From: Liam R. Howlett

Date: Fri Feb 20 2026 - 15:53:18 EST


+Cc Suren, Lorenzo, and Michal

* André Almeida <andrealmeid@xxxxxxxxxx> [260220 15:27]:
> During LPC 2025, I presented a session about creating a new syscall for
> robust_list[0][1]. However, most of the session discussion wasn't much related
> to the new syscall itself, but much more related to an old bug that exists in
> the current robust_list mechanism.

Ah, sorry for hijacking the session, that was not my intention, but this
needs to be addressed before we propagate the issue into the next
iteration.

>
> Since at least 2012, there's an open bug reporting a race condition, as
> Carlos O'Donell pointed out:
>
> "File corruption race condition in robust mutex unlocking"
> https://sourceware.org/bugzilla/show_bug.cgi?id=14485
>
> To help understand the bug, I've created a reproducer (patch 1/2) and a
> companion kernel hack (patch 2/2) that helps to make the race condition
> more likely. When the bug happens, the reproducer shows a message
> comparing the original memory with the corrupted one:
>
> "Memory was corrupted by the kernel: 8001fe8d8001fe8d vs 8001fe8dc0000000"
>
> I'm not sure yet what would be the appropriated approach to fix it, so I
> decided to reach the community before moving forward in some direction.
> One suggestion from Peter[2] resolves around serializing the mmap() and the
> robust list exit path, which might cause overheads for the common case,
> where list_op_pending is empty.
>
> However, giving that there's a new interface being prepared, this could
> also give the opportunity to rethink how list_op_pending works, and get
> rid of the race condition by design.
>
> Feedback is very much welcome.

There was a delay added to the oom reaper for these tasks [1] by commit
e4a38402c36e ("oom_kill.c: futex: delay the OOM reaper to allow time for
proper futex cleanup")

We did discuss marking the vmas as needing to be skipped by the oom
manager, but no clear path forward was clear. It's also not clear if
that's the only area where such a problem exists.

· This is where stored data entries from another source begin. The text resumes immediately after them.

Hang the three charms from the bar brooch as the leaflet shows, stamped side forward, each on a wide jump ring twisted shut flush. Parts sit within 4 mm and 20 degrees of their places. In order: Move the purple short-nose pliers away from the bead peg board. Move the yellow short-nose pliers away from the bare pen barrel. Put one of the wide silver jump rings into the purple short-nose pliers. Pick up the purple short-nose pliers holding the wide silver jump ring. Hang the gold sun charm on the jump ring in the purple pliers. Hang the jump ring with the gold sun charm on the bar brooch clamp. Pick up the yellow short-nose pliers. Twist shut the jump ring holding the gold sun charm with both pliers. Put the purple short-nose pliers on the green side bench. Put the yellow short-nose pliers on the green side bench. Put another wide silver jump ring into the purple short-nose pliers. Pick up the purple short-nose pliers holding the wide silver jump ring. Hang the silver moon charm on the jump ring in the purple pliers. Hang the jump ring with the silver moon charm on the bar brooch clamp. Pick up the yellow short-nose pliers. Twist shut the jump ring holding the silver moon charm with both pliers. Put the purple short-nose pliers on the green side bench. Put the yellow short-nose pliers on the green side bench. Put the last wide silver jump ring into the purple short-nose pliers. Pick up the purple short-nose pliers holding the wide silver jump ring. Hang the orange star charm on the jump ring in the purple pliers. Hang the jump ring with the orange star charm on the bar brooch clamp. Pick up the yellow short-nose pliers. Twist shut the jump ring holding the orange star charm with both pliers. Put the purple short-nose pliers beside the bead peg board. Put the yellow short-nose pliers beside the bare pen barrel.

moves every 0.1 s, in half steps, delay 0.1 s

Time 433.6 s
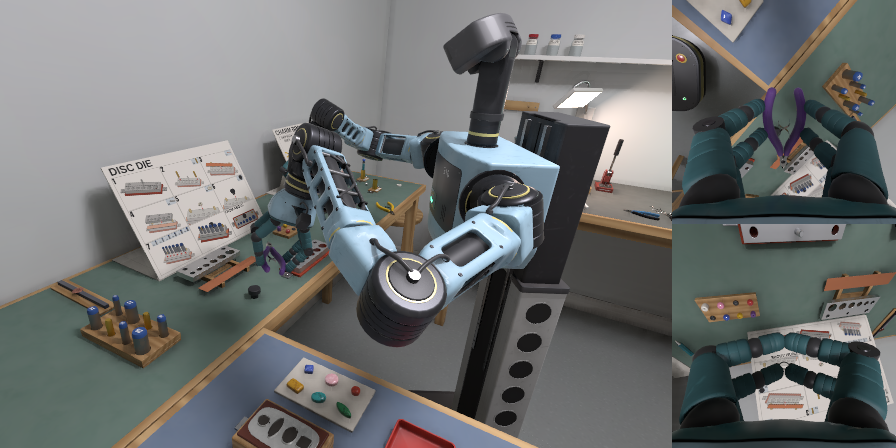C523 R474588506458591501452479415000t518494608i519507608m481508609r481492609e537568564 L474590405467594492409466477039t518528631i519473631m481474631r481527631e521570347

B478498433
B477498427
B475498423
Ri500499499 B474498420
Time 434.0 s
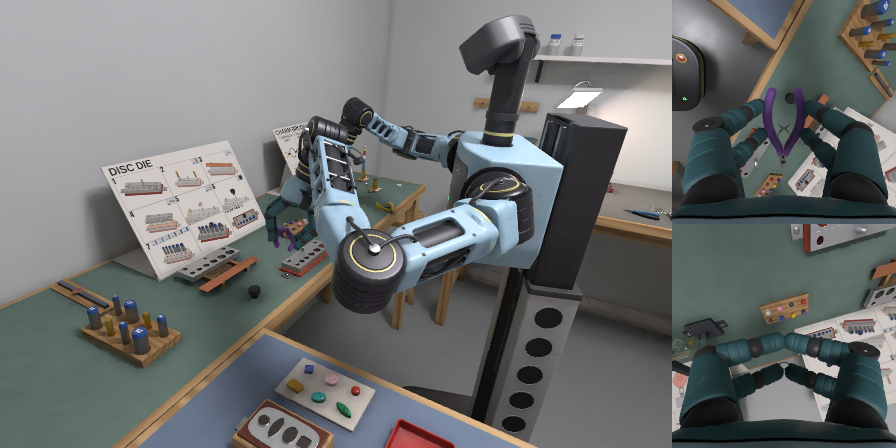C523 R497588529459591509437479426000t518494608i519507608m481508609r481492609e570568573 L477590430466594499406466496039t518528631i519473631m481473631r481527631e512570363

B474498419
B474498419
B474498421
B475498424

[1]. https://lore.kernel.org/all/20220414144042.677008-1-npache@xxxxxxxxxx/T/#u

>
> Thanks!
> André
>
> [0] https://lore.kernel.org/lkml/20251122-tonyk-robust_futex-v6-0-05fea005a0fd@xxxxxxxxxx/
> [1] https://lpc.events/event/19/contributions/2108/
> [2] https://lore.kernel.org/lkml/20241219171344.GA26279@xxxxxxxxxxxxxxxxxxxxxxxxxxxxxxx/
>
> André Almeida (2):
> futex: Create reproducer for robust_list race condition
> futex: Add debug delays
>
> kernel/futex/core.c | 10 +++
> robust_bug.c | 178 ++++++++++++++++++++++++++++++++++++++++++++
> 2 files changed, 188 insertions(+)
> create mode 100644 robust_bug.c
>
> --
> 2.53.0
>